Updated

Puerto Rico legislators have approved an amended bill restoring more power to a fiscal control board in an effort to appease bondholders and help pull the island out of an economic crisis.

The move comes as the U.S. territory runs out of time to approve measures as it seeks to restructure $72 billion in public debt that the governor has said is unpayable. Gubernatorial Chief of Staff Victor Suarez said Wednesday that the government will meet this week with advisers of the bondholders to present a restructuring plan.

He said that Gov. Alejandro Garcia Padilla is pleased with the amended bill that legislators approved late Tuesday and expects to sign it in upcoming days. Lawmakers last week had agreed to strip the board of most of its powers, but revised the bill after a lengthy debate. The board now has the authority to endorse a five-year fiscal reform plan but it does not have the power as originally proposed in Garcia's measure to approve government agencies' budgets or demand cuts.

It is unclear yet whether bondholders will welcome the bill as the restructuring process begins. Both the government and bondholders have signed confidentiality agreements.

Melba Acosta, president of Puerto Rico's Government Development Bank, has said that creditors informally demanded a fiscal control board, and that some of them sought a federal government-appointed board. However, legislators and other officials including Pedro Pierluisi, Puerto Rico's representative in U.S. Congress, have rejected such a proposal.

Pierluisi compared the creation of a federal board to a dictatorship during a forum co-hosted by The Hill, a Washington, D.C. newspaper.

"That would be a blatant exercise in colonialism like I haven't seen in recent history," he said.

Legislators approved creation of the board about a half-hour before their session ended on Tuesday.
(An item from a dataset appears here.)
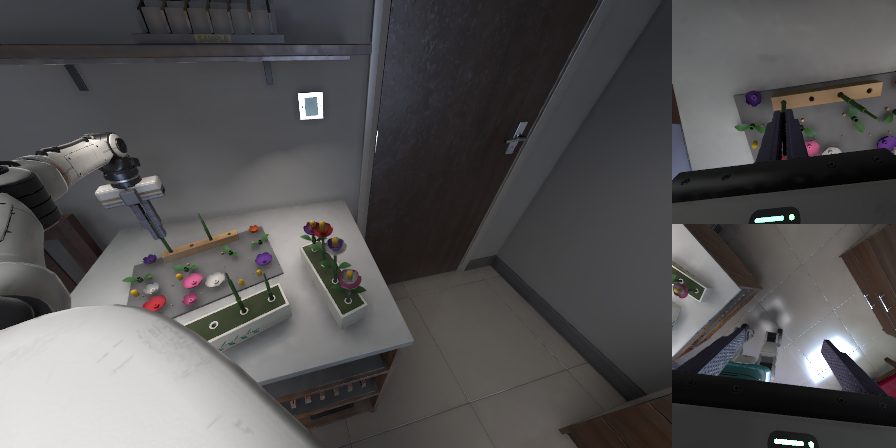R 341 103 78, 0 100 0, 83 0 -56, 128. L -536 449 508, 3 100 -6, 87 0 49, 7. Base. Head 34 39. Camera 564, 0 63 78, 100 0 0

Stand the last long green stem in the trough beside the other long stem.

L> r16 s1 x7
A separate group of bondholders is now awaiting action on another bill that would restructure the island's heavily indebted public power company, Suarez said. Legislators have been forced to call a special session for the first week of December to debate that measure. Approval of the bill is needed to finalize a deal with bondholders and creditors involving the Electric Power Authority, which is struggling with $9 billion in public debt.